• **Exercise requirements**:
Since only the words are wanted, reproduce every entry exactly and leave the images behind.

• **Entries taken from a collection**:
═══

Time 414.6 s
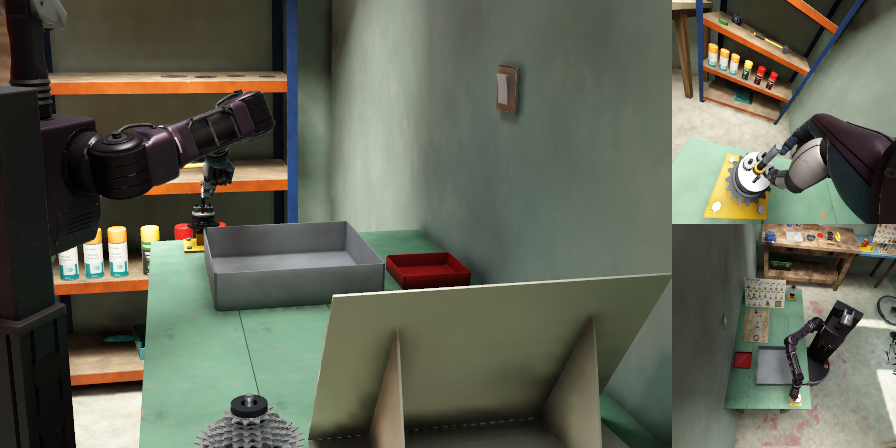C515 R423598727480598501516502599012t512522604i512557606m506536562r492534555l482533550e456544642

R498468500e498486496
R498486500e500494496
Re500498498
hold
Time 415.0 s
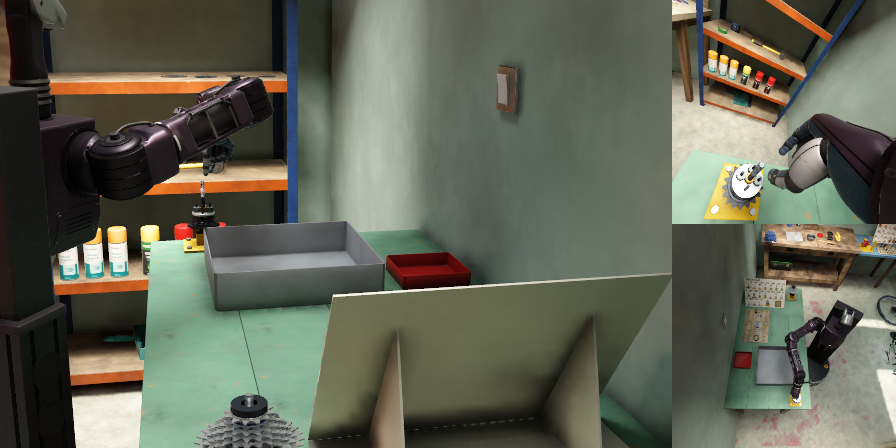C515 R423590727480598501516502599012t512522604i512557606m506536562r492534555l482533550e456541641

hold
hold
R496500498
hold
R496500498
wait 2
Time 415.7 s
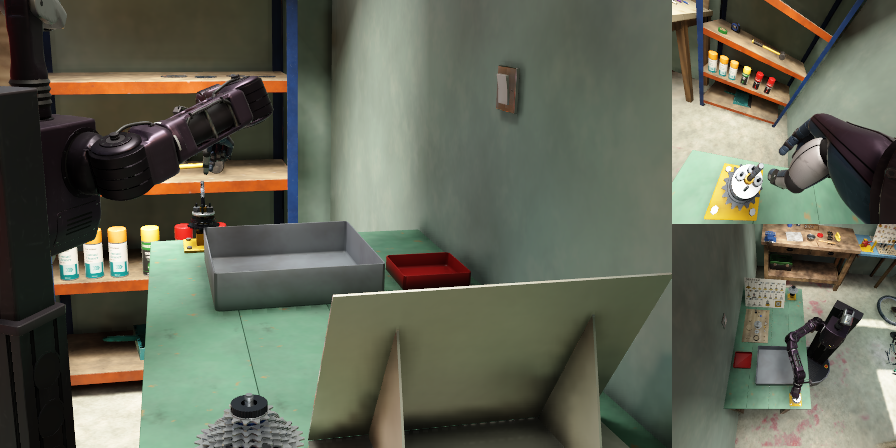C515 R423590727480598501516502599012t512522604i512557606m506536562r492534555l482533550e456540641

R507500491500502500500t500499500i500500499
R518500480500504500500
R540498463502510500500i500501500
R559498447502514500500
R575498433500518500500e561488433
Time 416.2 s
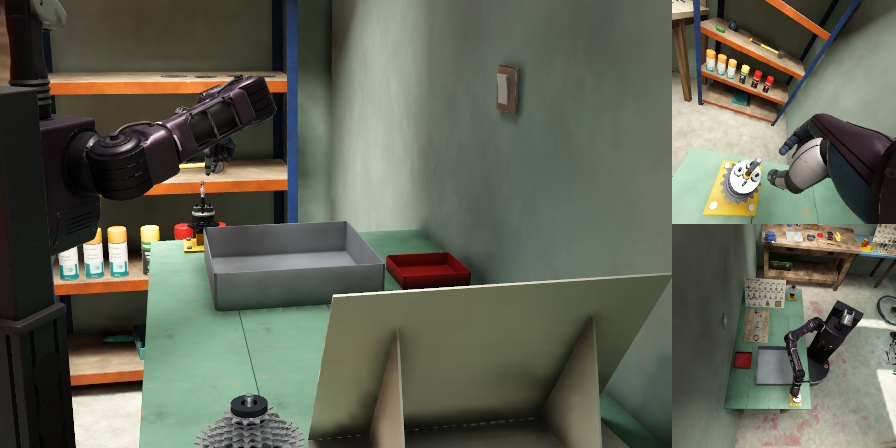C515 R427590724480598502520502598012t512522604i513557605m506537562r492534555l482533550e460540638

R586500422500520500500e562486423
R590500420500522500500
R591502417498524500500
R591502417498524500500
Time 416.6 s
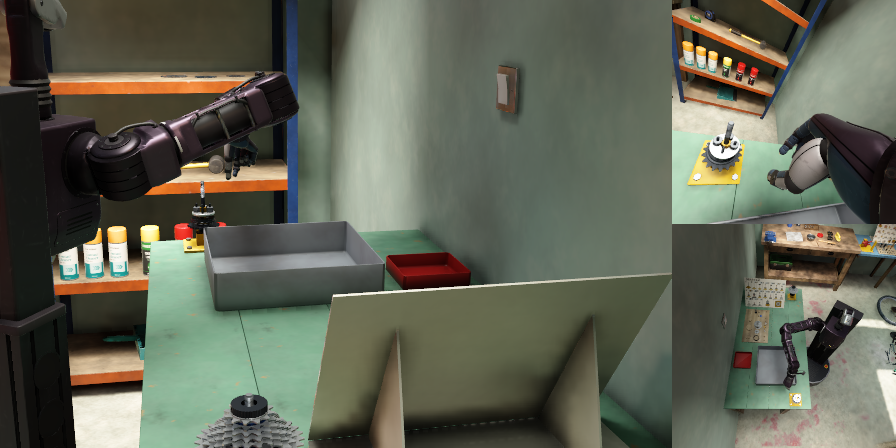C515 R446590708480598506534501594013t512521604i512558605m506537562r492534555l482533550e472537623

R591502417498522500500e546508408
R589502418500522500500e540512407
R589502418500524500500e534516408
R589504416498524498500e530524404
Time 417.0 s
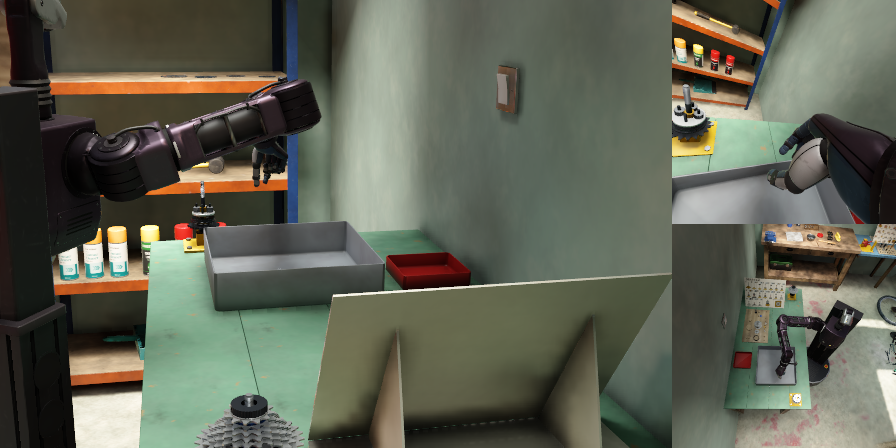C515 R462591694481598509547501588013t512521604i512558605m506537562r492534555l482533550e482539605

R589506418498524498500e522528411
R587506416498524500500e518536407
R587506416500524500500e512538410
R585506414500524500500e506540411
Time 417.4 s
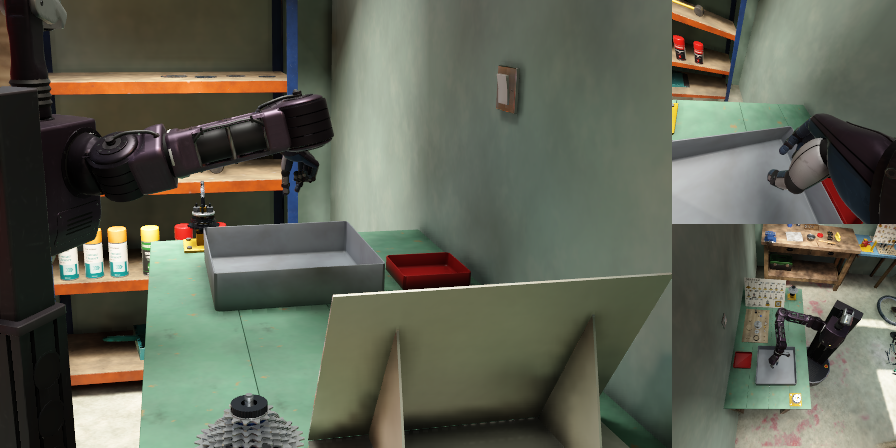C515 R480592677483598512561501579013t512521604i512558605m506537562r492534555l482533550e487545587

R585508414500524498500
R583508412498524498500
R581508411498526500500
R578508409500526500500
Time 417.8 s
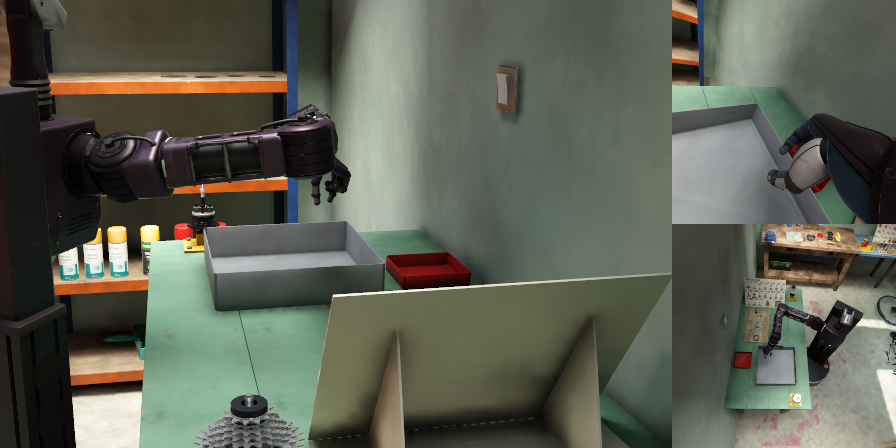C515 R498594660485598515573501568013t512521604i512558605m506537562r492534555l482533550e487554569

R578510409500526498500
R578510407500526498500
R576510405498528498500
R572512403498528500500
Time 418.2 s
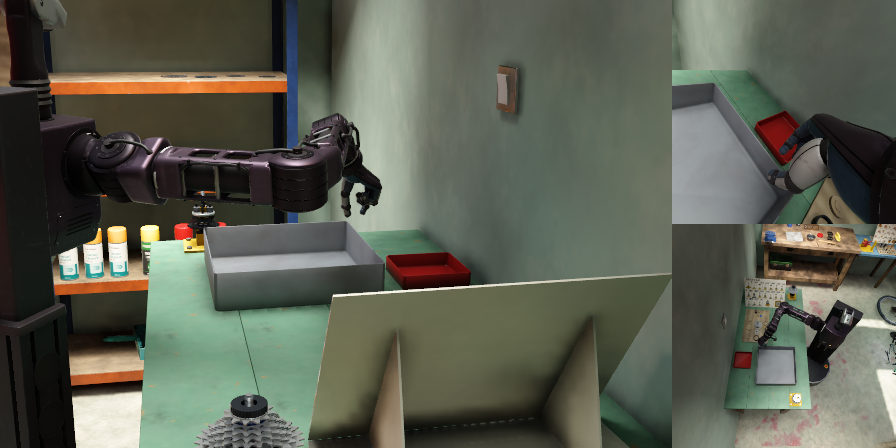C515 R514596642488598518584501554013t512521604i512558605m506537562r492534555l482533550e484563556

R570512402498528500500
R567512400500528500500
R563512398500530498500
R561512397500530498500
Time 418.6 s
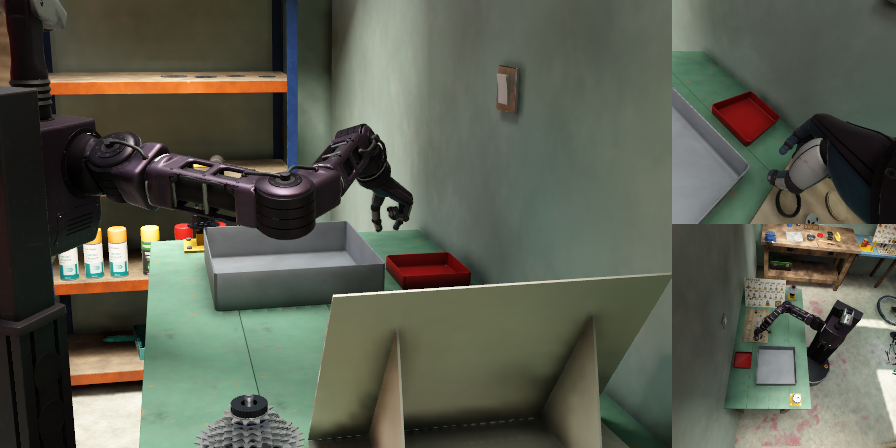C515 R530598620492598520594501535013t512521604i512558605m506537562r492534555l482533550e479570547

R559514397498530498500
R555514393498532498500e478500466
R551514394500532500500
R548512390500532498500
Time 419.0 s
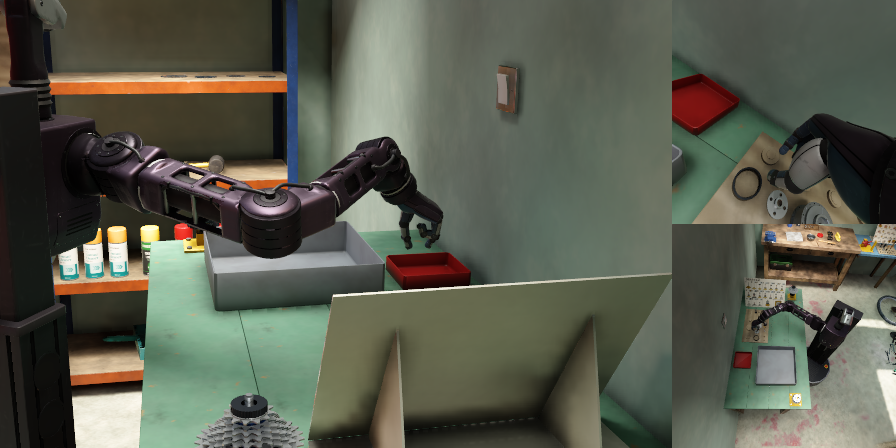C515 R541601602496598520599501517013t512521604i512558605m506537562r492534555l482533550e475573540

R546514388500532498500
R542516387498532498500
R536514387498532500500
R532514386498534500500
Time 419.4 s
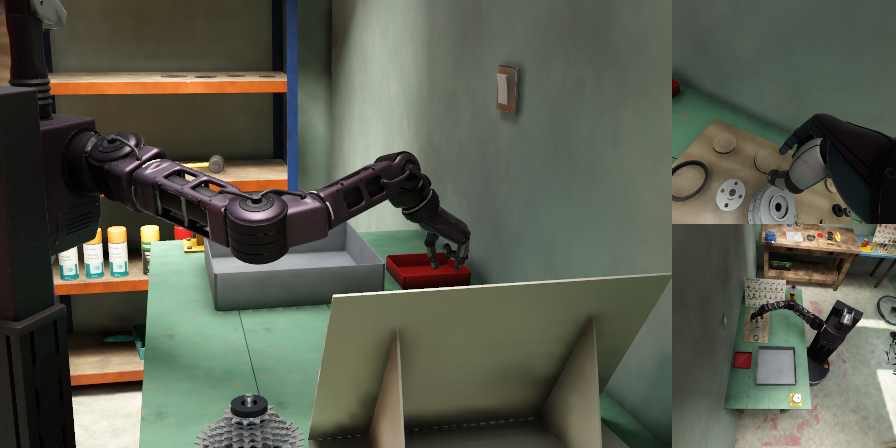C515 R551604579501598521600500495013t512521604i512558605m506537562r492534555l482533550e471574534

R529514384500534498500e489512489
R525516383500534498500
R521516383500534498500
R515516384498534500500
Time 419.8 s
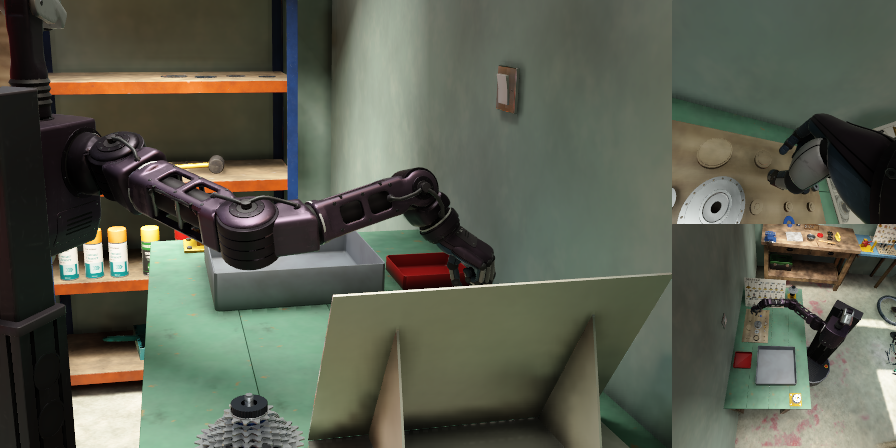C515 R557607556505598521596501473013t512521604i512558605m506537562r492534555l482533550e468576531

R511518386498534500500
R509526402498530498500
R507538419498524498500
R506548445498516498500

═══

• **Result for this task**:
Time 414.6 s
C515 R423598727480598501516502599012t512522604i512557606m506536562r492534555l482533550e456544642

R498468500e498486496
R498486500e500494496
Re500498498
hold
Time 415.0 s
C515 R423590727480598501516502599012t512522604i512557606m506536562r492534555l482533550e456541641

hold
hold
R496500498
hold
R496500498
wait 2
Time 415.7 s
C515 R423590727480598501516502599012t512522604i512557606m506536562r492534555l482533550e456540641

R507500491500502500500t500499500i500500499
R518500480500504500500
R540498463502510500500i500501500
R559498447502514500500
R575498433500518500500e561488433
Time 416.2 s
C515 R427590724480598502520502598012t512522604i513557605m506537562r492534555l482533550e460540638

R586500422500520500500e562486423
R590500420500522500500
R591502417498524500500
R591502417498524500500
Time 416.6 s
C515 R446590708480598506534501594013t512521604i512558605m506537562r492534555l482533550e472537623

R591502417498522500500e546508408
R589502418500522500500e540512407
R589502418500524500500e534516408
R589504416498524498500e530524404
Time 417.0 s
C515 R462591694481598509547501588013t512521604i512558605m506537562r492534555l482533550e482539605

R589506418498524498500e522528411
R587506416498524500500e518536407
R587506416500524500500e512538410
R585506414500524500500e506540411
Time 417.4 s
C515 R480592677483598512561501579013t512521604i512558605m506537562r492534555l482533550e487545587

R585508414500524498500
R583508412498524498500
R581508411498526500500
R578508409500526500500
Time 417.8 s
C515 R498594660485598515573501568013t512521604i512558605m506537562r492534555l482533550e487554569

R578510409500526498500
R578510407500526498500
R576510405498528498500
R572512403498528500500
Time 418.2 s
C515 R514596642488598518584501554013t512521604i512558605m506537562r492534555l482533550e484563556

R570512402498528500500
R567512400500528500500
R563512398500530498500
R561512397500530498500
Time 418.6 s
C515 R530598620492598520594501535013t512521604i512558605m506537562r492534555l482533550e479570547

R559514397498530498500
R555514393498532498500e478500466
R551514394500532500500
R548512390500532498500
Time 419.0 s
C515 R541601602496598520599501517013t512521604i512558605m506537562r492534555l482533550e475573540

R546514388500532498500
R542516387498532498500
R536514387498532500500
R532514386498534500500
Time 419.4 s
C515 R551604579501598521600500495013t512521604i512558605m506537562r492534555l482533550e471574534

R529514384500534498500e489512489
R525516383500534498500
R521516383500534498500
R515516384498534500500
Time 419.8 s
C515 R557607556505598521596501473013t512521604i512558605m506537562r492534555l482533550e468576531

R511518386498534500500
R509526402498530498500
R507538419498524498500
R506548445498516498500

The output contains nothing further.